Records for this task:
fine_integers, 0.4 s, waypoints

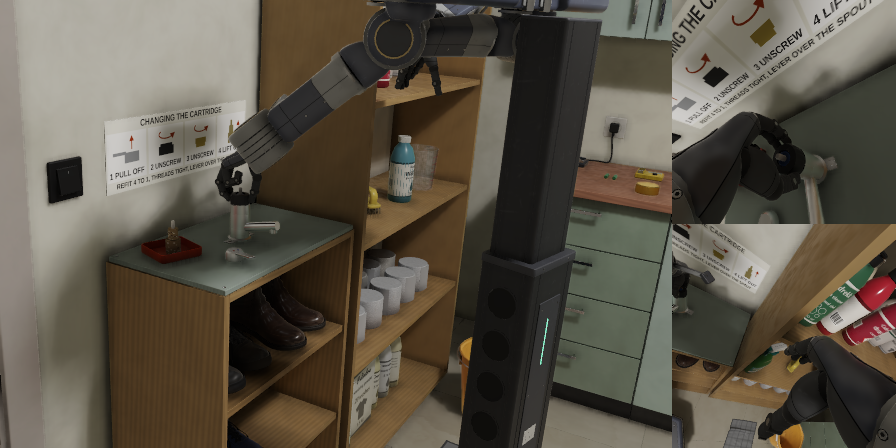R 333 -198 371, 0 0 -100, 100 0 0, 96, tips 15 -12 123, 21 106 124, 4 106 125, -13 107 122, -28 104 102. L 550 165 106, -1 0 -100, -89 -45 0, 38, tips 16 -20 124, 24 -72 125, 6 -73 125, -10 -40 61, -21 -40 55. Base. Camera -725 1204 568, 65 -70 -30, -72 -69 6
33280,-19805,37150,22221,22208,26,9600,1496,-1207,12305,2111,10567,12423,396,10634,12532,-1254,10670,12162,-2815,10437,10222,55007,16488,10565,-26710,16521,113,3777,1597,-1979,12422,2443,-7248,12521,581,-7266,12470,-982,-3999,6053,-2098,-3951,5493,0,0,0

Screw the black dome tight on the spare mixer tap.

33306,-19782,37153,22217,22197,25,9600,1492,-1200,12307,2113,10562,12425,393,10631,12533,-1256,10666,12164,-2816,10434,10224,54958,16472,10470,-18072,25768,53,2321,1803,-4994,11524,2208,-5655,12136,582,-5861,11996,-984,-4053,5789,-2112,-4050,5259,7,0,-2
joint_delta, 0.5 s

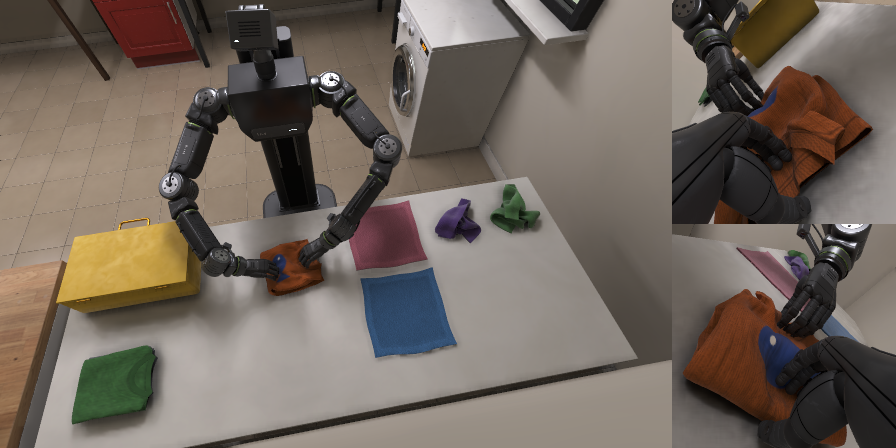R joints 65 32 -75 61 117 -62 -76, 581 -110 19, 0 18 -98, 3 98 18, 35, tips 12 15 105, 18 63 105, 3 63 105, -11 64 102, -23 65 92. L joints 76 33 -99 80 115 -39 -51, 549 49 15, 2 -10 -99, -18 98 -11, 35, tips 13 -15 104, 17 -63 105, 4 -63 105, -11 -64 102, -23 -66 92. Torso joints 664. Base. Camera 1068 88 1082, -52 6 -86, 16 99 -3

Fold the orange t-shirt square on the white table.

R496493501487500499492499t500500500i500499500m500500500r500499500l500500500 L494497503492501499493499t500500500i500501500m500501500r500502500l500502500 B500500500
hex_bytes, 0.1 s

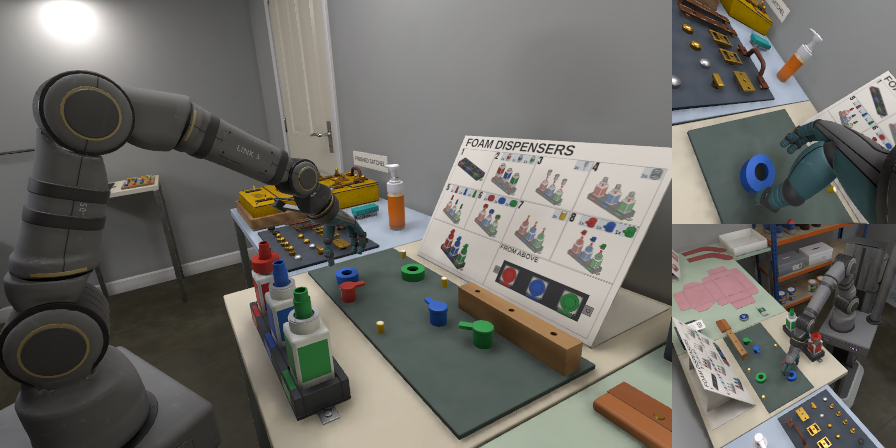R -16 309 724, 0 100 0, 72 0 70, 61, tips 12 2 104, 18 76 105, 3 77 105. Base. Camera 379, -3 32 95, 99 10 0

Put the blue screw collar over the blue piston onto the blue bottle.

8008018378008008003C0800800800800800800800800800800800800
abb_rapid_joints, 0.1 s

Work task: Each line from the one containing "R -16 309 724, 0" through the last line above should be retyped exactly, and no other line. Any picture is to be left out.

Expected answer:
R -16 309 724, 0 100 0, 72 0 70, 61, tips 12 2 104, 18 76 105, 3 77 105. Base. Camera 379, -3 32 95, 99 10 0

Put the blue screw collar over the blue piston onto the blue bottle.

8008018378008008003C0800800800800800800800800800800800800
abb_rapid_joints, 0.1 s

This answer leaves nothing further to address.